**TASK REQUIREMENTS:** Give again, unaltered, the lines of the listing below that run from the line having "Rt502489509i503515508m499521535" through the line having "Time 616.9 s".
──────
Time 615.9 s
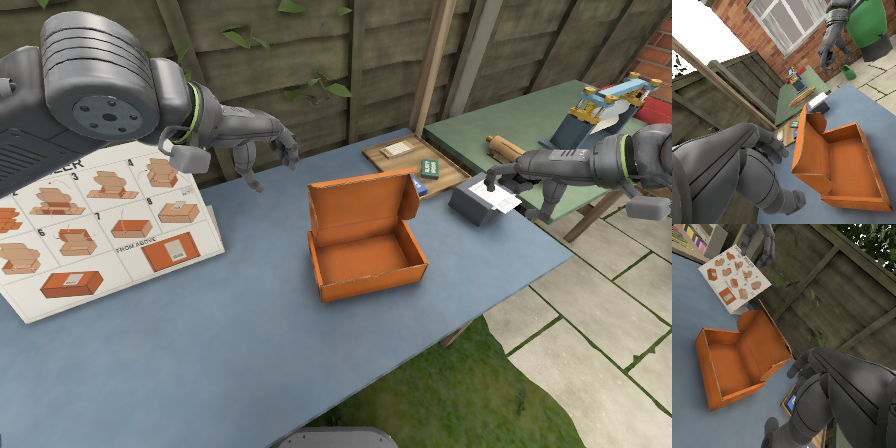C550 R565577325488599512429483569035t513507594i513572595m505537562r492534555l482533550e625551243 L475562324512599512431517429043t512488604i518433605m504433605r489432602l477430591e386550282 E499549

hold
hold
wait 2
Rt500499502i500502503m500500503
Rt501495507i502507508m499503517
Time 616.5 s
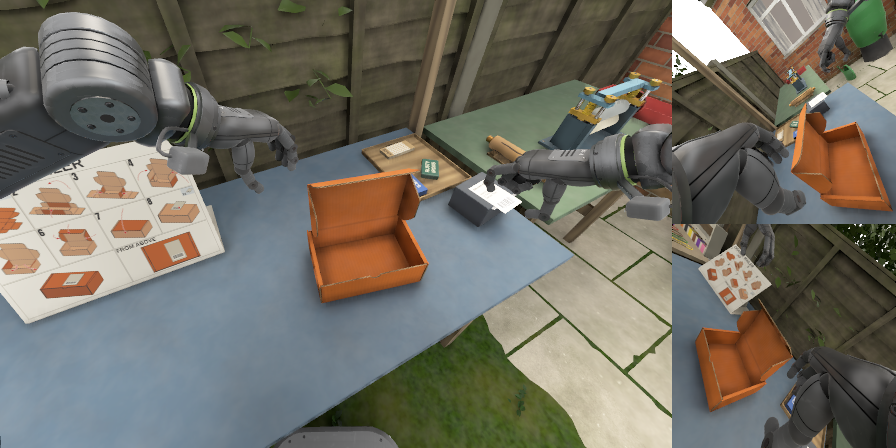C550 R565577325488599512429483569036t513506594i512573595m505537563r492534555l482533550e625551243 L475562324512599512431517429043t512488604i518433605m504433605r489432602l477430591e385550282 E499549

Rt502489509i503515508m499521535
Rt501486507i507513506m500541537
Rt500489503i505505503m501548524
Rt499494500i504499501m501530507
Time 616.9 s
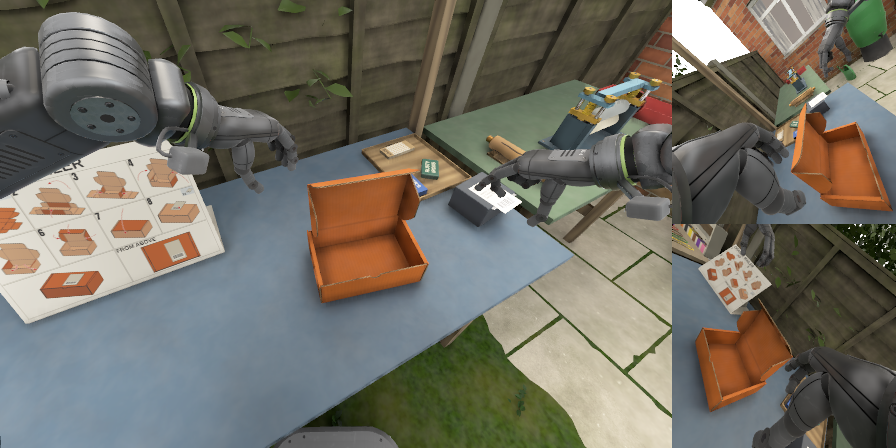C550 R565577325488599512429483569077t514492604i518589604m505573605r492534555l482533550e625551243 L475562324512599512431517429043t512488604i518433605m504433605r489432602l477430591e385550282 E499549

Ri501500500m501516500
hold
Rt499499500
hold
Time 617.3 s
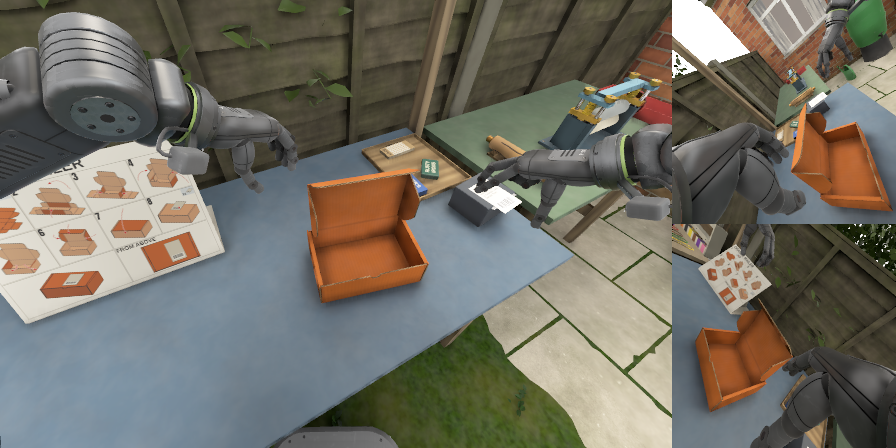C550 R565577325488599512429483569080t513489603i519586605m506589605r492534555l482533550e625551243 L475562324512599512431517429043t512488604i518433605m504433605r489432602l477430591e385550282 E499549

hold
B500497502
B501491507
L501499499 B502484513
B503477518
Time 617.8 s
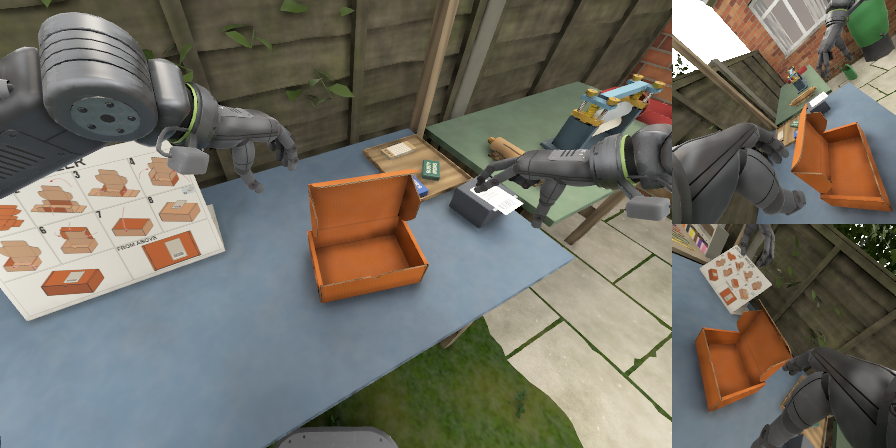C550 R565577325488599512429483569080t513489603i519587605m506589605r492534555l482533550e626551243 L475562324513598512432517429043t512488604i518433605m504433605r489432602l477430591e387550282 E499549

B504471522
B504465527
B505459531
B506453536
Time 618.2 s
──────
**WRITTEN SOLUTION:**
Rt502489509i503515508m499521535
Rt501486507i507513506m500541537
Rt500489503i505505503m501548524
Rt499494500i504499501m501530507
Time 616.9 s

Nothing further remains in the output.